To the Mothers of Brazil is an arrangement by Gunnar Eriksson (*1936) of the piece of the same name by the Swedish jazz pianist Lars Jansson (*1951). It is specifically a hymn to the Virgin Mary – the Salve regina – but is meant as a hymn to all those mothers who have lost their children through the machinations of a cruel state.

Of his Pseudo-Yoik, the contemporary Finnish composer Jaakko Mäntyjärvi has written as follows: ‘The Pseudo-Yoik has nothing to do with genuine traditional Lappish or Saame yoik. 

The piece is rather an impression of a stereotype, the stereotype that most Finns associate

With Lapland and its people. The text exists merely to give form to the music and is meaningless, although the laws of probability dictate that there must exist an obscure South American Indian language in which it makes perfectly good sense.’

            This CD also offers insights into contemporary composition in South Africa.

Niel van der Watt, represented here by his I am the voice of Africa, was born in 1962 in Pretoria. He began instrumental tuition at the age of ten, and also gained much experience in choral singing (this being as much a tradition among the different peoples of South Africa as it is, say, in England). He studied at the University of Pretoria, and was awarded prizes in composition and in harmony and counterpoint. He took his Master’s degree in composition under Prof. Stefans Grové, and his doctorate in musicology with a thesis on the songs of Gerald Finzi. Since 1987, Niel van der Watt has taught at Pretoria Boys High School.

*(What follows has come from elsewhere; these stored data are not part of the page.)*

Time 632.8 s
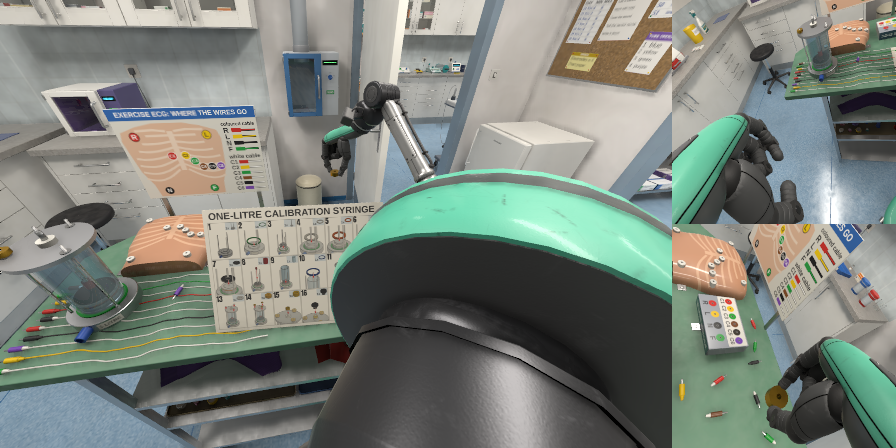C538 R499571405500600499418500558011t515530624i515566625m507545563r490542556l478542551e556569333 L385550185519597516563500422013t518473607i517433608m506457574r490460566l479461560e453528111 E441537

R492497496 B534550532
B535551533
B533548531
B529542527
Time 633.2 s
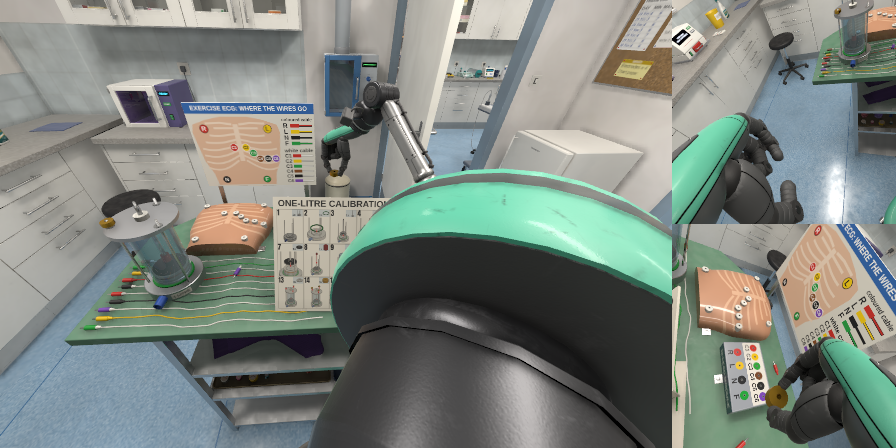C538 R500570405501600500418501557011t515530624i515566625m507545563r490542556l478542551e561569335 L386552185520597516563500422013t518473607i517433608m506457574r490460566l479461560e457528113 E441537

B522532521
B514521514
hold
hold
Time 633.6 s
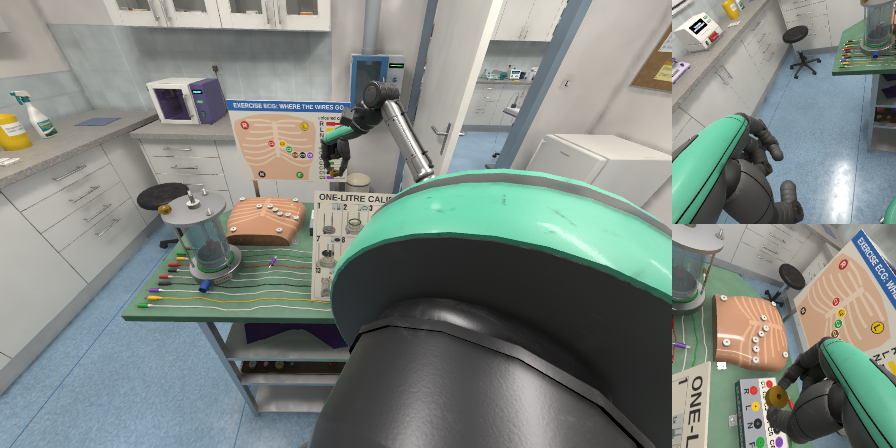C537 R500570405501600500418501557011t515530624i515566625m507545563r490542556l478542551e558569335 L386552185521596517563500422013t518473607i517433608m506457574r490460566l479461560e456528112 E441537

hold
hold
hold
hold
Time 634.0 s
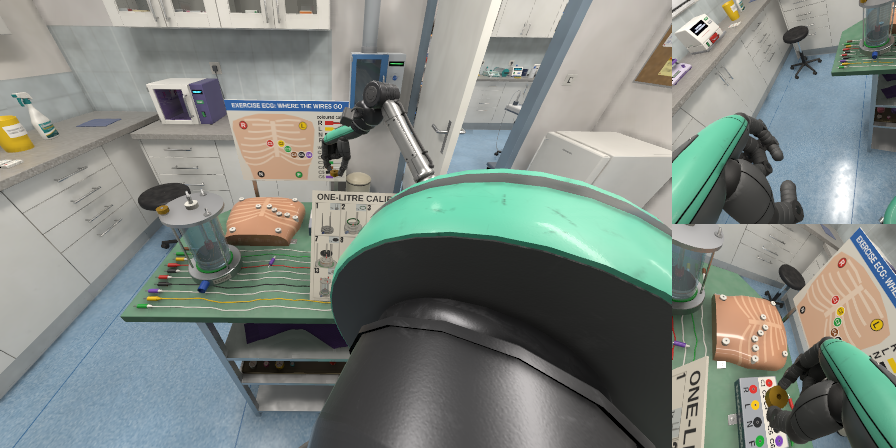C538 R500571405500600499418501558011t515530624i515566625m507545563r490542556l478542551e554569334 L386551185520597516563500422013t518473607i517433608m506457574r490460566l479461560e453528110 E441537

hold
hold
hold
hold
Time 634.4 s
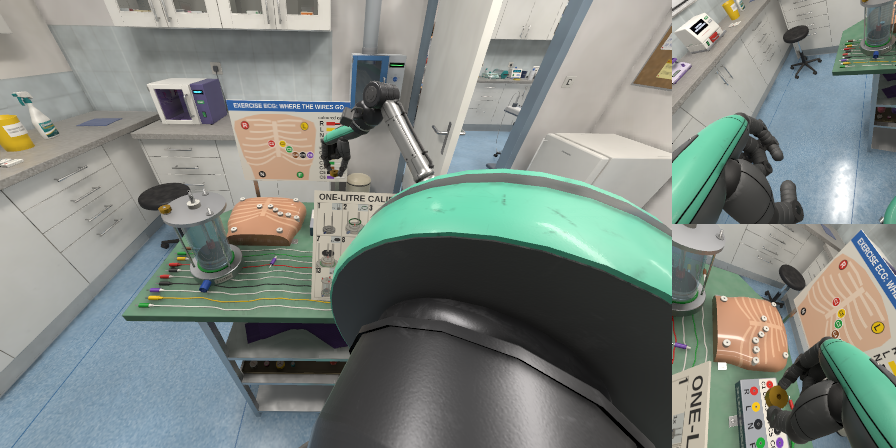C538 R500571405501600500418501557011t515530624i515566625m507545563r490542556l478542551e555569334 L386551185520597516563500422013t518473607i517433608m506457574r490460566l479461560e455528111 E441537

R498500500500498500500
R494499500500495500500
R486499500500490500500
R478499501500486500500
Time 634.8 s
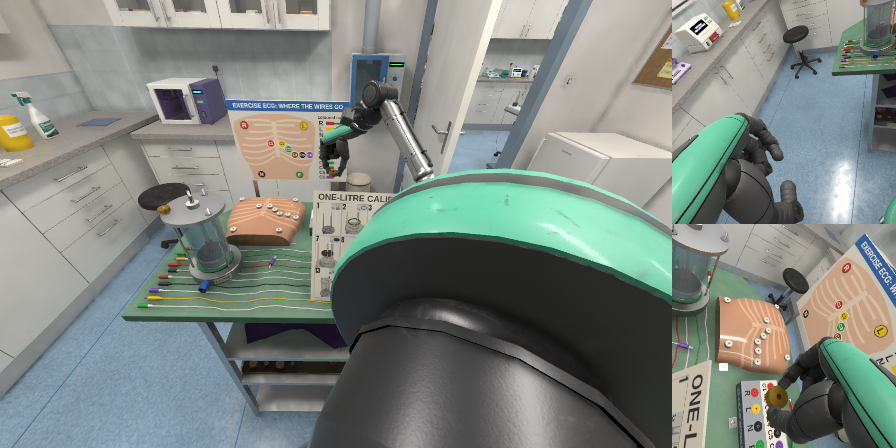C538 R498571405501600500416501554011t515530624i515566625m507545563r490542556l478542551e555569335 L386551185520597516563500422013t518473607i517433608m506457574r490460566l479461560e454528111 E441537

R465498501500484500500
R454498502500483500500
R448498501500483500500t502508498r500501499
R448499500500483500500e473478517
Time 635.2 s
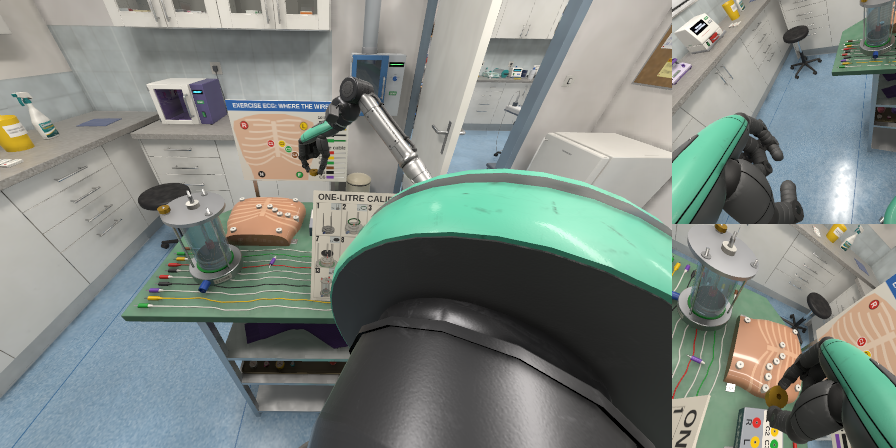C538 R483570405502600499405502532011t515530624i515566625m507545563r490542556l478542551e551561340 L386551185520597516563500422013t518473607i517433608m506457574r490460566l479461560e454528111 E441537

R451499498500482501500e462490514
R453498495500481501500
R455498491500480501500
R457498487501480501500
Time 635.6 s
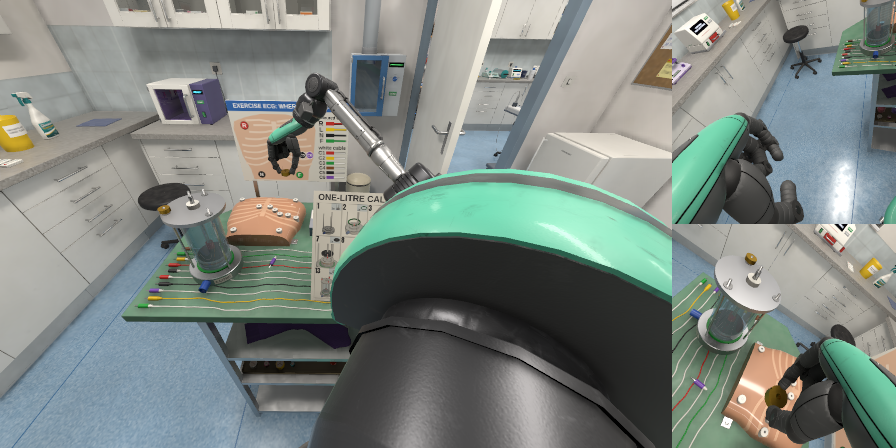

            Roelof Temmingh is one of the most successful, and certainly one of the most prolific, composers in South Africa today. His oeuvre includes three operas composed in the past seven years: Enoch, the Prophet of God (1995), Ancestral Voices (1996) and Buchuland (1998). Temmingh studied under Karlheinz Stockhausen, Mauricio Kagel, György Ligeti and Iannis Xenakis at the International Music Institute in Darmstadt, and computer music at the Institute for Sonology in Utrecht. His early works were influenced by the avant-garde, though his more recent music makes evident a move to a more accessible style, as can be heard in the Hymn recorded here. ‘The act of composition’, he says, ‘glides around in music’s most inspiring domain, the great carefree world between the old, distant boundaries of tonality and atonality.’ He is currently an associate professor at the University of Stellenbosch. His works have been performed throughout Europe, Australia, Canada, and the United States.